Q. Can porcelain laminates or crowns give me lip support?

A. Yes, if they are built out with bulk, provided it does not interfere with function and local biology.


 

Q. How do you get rid of spaces between teeth?

A. With porcelain laminates or bonding but Crowns may be used on more severe cases.


 

Q. Does it hurt to have teeth prepared for laminates?

A. No, it is a painless, two-visit procedure. Local anesthesia can be given to highly sensitive patients, but is usually not necessary.


Q. I have some old silver fillings which are beginning to look bad. What can be done to improve them.

A. Silver amalgam fillings, which are composed of 50% mercury and 50% silver alloy ,eventually need to be replaced. It may surprise you to know that the average life span of a silver filling is five to eight years. Your dentist can tell you when they appear to NEED to be replaced due to leakage, breakdown or recurrent decay.

If your concern is strictly COSMETIC, there are many new methods available to replace the fillings with beautiful, functional long lasting restorations.

Such things as white filling materials, porcelain inlays , crowns and veneers may be used to give you the smile you are seeking.

There is currently a great deal of interest in new reinforced hybrid materials. These beautiful resin materials may be reinforced with fibers, similar to fiberglass, and used in very conservative inlays and bridges without having to grind away a whole healthy tooth.


Q. What are the advantages of laminates versus orthodontic treatment?

A. Orthodontic treatment takes 18 months to 2 years while porcelain laminates correct crooked teeth in two visits.

 


Q. There are so many different toothbrushes on the market today. How do I know which one is the right one for me?

A. This is a good question, which we hear daily. The brand of the toothbrush is not nearly as critical as the type of bristle, the size and shape of the head and how frequently you replace your brush.

We recommend a soft bristled brush with a small head. The soft bristles are most important for the health of your gums. A small head allows you to get around each tooth more completely and is less likely to injure your gums.Daily frequency of brushing and replacement with a new brush are much more important issues than the brand you choose.

We recommend replacing your brush at least once a month.

My employees and I all brush, on average, 5 times a day. We brush first thing in the morning, after each meal and at the end of the day .

If you are not able to do this because of your busy schedule, we recommend brushing twice a day at a bare minimum.

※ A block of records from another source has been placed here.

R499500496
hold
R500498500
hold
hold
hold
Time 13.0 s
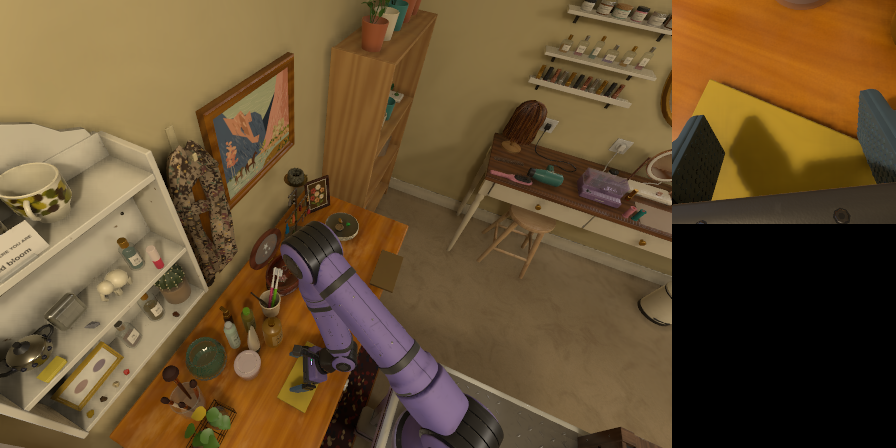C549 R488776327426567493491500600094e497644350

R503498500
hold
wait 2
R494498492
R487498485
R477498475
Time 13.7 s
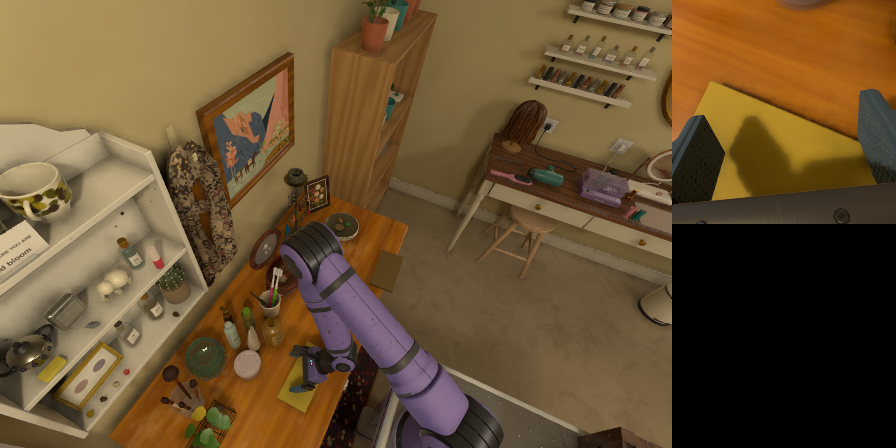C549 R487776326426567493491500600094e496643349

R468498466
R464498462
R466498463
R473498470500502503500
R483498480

Q. I just recently went to a new dentist for a checkup and cleaning and asked him to check a cap that that was put on one of my front teeth by my former dentist. He informed me that I did not have a cap on any of my teeth. I know my last dentist fixed a broken front tooth and said he capped it. Who should I believe?

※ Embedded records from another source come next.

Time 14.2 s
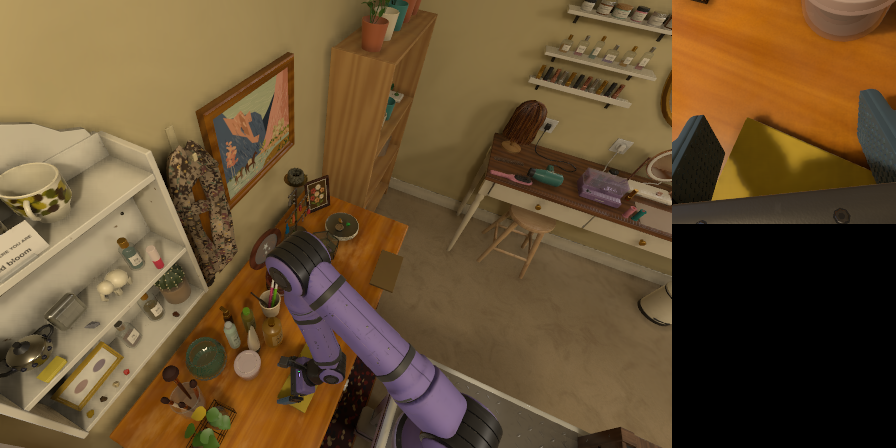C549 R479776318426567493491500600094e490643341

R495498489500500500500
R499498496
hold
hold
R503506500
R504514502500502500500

A. You have just experienced one of a number of common misunderstandings we see in dentistry today. Terminology used in dentistry is not 100% uniform throughout our profession. Both dentists were probably "correct".

The word "cap" as used in dentistry by different dentists can refer to a number of different things. A pulp cap refers to a calcium containing dressing placed under a deep filling to stimulate healing. A full crown, made by a dental laboratory which completely covers the outside of your tooth is frequently called a cap. A partly broken tooth may be built up by your dentist in the office with a bonded filling material. This is called a cap or "capping" by some dentists. This sounds like what you probably had done.